Beginning in 2010, numerous lawsuits were filed against automated teller machine (“ATM”) operators in Texas asserting violations of the Electronic Funds Transfer Act (“EFTA”). The EFTA protects consumer accounts established primarily for personal, family or household purposes. During the time period at issue in these lawsuits, the EFTA required ATM operators to notify consumers when a fee would be imposed by posting a notice in a prominent and conspicuous location on or at the ATM (“External Notice”) and on the ATM’s screen, or on a paper notice issued from the machine, after the transaction was initiated and before the consumer was irrevocably committed to completing the transaction.
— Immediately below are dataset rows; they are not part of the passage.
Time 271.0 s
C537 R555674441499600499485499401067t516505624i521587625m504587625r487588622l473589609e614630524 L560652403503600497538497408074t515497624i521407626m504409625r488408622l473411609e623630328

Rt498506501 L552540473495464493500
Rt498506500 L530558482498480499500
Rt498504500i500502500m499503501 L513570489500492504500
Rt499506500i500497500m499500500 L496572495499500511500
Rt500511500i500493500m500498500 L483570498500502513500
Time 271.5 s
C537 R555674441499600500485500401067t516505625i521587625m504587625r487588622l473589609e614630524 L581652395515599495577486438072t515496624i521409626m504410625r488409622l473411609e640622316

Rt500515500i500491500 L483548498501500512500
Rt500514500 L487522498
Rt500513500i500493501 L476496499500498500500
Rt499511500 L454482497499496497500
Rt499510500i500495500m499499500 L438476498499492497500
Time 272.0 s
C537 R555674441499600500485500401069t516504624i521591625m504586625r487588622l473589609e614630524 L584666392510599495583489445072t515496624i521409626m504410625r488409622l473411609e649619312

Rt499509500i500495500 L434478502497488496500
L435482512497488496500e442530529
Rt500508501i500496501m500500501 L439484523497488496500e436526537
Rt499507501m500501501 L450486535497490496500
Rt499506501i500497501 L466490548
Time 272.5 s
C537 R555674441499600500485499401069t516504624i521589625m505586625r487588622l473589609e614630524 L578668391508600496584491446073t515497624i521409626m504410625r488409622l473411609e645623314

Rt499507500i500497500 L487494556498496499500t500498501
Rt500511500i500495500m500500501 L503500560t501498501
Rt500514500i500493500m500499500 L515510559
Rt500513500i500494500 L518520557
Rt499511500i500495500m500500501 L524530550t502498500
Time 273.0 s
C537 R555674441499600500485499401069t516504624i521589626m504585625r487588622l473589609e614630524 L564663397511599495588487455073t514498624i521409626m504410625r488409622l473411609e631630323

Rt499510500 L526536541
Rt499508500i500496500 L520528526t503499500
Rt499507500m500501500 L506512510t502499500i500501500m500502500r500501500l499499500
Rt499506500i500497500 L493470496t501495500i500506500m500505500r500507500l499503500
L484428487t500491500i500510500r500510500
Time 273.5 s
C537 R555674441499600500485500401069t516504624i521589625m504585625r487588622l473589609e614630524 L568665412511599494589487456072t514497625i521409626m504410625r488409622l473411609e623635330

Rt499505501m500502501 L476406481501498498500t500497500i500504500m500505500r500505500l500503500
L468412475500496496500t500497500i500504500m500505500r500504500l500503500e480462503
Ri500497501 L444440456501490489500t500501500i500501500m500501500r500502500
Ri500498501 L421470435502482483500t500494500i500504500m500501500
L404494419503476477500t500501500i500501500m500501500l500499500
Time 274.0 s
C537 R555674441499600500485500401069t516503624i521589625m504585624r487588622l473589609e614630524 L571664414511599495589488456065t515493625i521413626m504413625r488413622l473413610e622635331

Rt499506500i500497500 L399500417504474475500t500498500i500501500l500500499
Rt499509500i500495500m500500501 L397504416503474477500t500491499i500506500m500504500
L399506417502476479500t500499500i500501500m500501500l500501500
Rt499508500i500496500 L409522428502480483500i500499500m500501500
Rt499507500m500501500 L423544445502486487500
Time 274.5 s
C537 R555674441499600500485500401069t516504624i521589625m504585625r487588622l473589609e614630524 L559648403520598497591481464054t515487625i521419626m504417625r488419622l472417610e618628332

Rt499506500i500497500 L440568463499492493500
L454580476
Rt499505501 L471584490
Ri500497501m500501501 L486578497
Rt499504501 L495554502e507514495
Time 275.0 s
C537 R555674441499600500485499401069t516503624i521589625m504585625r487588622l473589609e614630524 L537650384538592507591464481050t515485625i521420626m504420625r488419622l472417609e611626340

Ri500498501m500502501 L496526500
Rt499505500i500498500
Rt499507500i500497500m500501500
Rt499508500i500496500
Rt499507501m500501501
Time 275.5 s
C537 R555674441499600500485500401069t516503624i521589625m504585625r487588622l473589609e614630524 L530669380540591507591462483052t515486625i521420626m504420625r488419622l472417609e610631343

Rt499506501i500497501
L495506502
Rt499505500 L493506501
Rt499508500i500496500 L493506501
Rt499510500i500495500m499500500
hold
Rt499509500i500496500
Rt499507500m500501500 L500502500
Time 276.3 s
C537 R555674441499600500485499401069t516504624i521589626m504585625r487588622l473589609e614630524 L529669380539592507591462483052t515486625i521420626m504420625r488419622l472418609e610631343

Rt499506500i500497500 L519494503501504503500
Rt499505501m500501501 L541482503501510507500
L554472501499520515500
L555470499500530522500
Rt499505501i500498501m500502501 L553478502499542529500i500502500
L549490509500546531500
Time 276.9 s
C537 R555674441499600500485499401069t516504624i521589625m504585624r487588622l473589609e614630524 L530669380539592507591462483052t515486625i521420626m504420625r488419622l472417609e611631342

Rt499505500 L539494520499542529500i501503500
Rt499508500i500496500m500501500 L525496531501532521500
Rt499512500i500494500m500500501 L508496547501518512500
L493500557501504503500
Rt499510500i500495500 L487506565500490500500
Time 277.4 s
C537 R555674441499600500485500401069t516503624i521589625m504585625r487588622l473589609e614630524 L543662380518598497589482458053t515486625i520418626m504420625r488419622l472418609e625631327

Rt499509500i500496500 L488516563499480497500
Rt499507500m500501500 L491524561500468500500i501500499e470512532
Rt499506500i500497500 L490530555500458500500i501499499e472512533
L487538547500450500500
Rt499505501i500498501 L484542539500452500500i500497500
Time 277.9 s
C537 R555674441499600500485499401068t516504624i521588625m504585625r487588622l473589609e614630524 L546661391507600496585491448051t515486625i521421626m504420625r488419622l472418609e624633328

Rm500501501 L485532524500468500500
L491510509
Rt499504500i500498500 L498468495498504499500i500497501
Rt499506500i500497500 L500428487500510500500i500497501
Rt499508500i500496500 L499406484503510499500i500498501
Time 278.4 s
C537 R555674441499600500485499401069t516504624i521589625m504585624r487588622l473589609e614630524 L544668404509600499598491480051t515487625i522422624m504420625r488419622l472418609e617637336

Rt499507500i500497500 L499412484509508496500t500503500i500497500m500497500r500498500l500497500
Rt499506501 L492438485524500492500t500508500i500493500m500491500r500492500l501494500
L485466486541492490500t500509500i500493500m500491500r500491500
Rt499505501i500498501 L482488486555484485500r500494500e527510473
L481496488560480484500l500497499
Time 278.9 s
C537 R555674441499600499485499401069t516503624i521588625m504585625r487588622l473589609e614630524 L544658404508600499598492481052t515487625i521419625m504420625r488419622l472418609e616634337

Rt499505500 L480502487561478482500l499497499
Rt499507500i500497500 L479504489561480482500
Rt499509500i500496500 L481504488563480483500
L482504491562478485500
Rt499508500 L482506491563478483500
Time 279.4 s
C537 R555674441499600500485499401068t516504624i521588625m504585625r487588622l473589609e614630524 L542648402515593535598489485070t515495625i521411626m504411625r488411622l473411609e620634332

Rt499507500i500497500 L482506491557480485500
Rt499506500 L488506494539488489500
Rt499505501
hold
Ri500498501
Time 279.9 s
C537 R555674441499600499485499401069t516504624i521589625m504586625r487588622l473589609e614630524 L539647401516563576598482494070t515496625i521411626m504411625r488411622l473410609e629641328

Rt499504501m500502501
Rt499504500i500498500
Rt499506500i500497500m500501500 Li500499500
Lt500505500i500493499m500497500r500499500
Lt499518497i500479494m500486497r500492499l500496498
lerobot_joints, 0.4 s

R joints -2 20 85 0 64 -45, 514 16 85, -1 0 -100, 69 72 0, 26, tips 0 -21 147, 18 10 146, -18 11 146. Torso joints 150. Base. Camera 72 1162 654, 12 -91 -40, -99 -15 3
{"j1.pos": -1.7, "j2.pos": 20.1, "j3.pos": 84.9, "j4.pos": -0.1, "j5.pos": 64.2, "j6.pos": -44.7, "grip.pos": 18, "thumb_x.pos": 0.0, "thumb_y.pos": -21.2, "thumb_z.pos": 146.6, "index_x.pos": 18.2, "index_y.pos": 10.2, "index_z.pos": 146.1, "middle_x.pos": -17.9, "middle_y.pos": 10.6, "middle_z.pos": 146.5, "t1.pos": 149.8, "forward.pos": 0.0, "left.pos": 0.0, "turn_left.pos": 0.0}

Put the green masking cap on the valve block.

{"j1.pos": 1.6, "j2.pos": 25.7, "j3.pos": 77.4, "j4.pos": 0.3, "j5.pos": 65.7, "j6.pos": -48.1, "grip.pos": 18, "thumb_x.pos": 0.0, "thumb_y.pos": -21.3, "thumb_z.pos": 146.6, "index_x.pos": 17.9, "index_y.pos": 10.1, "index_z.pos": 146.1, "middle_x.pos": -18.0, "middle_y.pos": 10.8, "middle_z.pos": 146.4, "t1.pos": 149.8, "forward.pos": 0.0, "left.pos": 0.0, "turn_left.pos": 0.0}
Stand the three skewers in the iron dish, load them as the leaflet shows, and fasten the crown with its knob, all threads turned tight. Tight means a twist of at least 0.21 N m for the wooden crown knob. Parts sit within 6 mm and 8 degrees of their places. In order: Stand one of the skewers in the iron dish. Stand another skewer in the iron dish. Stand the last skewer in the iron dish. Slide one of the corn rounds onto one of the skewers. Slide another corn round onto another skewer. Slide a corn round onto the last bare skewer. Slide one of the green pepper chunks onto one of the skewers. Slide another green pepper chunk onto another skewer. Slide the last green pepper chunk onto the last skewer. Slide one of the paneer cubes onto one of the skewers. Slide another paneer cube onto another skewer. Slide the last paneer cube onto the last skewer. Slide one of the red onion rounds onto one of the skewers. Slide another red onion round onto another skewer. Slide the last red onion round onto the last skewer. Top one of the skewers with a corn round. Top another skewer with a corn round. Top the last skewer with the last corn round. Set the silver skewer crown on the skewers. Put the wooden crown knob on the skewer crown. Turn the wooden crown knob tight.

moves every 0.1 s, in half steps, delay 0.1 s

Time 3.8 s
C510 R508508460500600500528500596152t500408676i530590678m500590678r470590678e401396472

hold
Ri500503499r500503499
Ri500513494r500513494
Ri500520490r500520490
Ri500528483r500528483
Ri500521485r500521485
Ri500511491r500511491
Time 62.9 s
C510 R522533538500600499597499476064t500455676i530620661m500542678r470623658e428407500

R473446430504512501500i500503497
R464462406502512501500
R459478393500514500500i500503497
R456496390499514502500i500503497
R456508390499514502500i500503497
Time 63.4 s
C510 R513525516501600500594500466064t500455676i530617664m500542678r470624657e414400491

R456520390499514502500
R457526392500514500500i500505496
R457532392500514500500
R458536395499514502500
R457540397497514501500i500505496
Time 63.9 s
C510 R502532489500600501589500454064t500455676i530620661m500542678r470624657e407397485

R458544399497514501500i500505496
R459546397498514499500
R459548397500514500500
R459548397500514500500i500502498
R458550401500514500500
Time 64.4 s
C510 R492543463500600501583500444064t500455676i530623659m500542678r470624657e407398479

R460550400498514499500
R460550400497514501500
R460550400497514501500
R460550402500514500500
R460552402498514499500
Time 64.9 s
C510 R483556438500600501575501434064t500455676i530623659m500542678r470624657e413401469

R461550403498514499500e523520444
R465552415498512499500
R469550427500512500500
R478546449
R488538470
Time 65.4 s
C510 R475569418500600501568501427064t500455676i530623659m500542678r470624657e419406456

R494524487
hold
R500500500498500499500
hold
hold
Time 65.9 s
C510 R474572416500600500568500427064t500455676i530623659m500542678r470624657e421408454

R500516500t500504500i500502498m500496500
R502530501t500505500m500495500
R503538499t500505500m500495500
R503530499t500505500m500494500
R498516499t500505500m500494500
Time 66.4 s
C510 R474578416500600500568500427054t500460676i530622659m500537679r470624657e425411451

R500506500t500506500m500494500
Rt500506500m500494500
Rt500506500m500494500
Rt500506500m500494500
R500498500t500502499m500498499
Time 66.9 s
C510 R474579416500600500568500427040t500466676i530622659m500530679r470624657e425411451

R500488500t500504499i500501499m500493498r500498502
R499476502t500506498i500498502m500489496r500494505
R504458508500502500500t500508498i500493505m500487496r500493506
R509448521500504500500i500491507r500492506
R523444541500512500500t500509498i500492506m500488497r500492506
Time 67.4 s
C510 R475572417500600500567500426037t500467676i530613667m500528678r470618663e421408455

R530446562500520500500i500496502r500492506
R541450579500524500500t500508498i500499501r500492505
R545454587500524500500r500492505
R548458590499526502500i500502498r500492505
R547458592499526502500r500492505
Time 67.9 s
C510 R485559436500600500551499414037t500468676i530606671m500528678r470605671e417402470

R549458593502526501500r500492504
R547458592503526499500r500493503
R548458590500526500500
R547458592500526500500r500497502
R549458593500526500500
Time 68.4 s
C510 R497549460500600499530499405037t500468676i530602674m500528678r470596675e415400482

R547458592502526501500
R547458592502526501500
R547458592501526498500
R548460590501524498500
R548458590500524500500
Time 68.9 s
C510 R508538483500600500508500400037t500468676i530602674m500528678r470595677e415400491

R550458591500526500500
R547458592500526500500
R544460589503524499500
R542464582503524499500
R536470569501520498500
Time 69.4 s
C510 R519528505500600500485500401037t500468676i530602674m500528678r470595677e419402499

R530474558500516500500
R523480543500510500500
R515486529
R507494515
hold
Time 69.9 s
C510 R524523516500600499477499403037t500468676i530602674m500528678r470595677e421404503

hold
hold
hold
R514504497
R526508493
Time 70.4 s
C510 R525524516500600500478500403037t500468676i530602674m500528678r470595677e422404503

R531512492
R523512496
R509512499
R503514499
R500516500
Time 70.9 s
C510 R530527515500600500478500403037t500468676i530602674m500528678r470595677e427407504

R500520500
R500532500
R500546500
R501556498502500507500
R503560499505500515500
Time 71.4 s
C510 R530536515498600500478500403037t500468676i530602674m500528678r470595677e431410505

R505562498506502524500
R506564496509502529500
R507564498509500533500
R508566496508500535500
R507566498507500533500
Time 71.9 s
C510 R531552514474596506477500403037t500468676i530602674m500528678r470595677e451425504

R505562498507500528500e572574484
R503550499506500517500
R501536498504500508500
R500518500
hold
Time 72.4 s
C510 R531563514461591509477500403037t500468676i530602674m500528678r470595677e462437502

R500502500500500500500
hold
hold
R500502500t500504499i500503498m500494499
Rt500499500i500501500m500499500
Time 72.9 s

In the absence of these notices, no fee could be imposed.
Congress amended the EFTA to eliminate the External Notice requirement on December 20, 2012. Nonetheless, lawsuits filed before the External Notice requirement was amended remain and they are making their way through the Fifth Circuit Court of Appeals. In Frey v. First Nat. Bank Southwest, No. 13-10375, 2015 WL 728066 (5th Cir. Feb. 20, 2015), the trial court certified a class of consumers who were charged withdrawal fees at a single ATM between November 9, 2010 and April 26, 2012—the date the ATM operator posted an External Notice on the ATM.
The Fifth Circuit affirmed certification, rejecting the bank’s argument that the EFTA amendment was retroactive. Citing its late-2014 decision in another EFTA case, Mabary v. Home Town Bank, N.A., 771 F.3d 820 (5th Cir. 2014), the Fifth Circuit stated that there is a “deeply rooted” presumption against retroactivity. The court further observed that the text of the EFTA amendment is silent as to retroactive application and that applying the statute retroactively would impermissibly destroy a cause of action that had already accrued. As a result, the Fifth Circuit held that the EFTA amendment had no effect on the district court’s certification of the class.
The upshot of these rulings is that banks will need to rely on defenses other than the December 20, 2012 amendment of the EFTA in defending External Notice lawsuits pre-dating the amendment. Fortunately, the number of External Notice lawsuits remaining in Texas courts is dwindling and given that the EFTA has a one-year statute of limitations, any lawsuit based on External Notices filed after December 21, 2013 should be barred.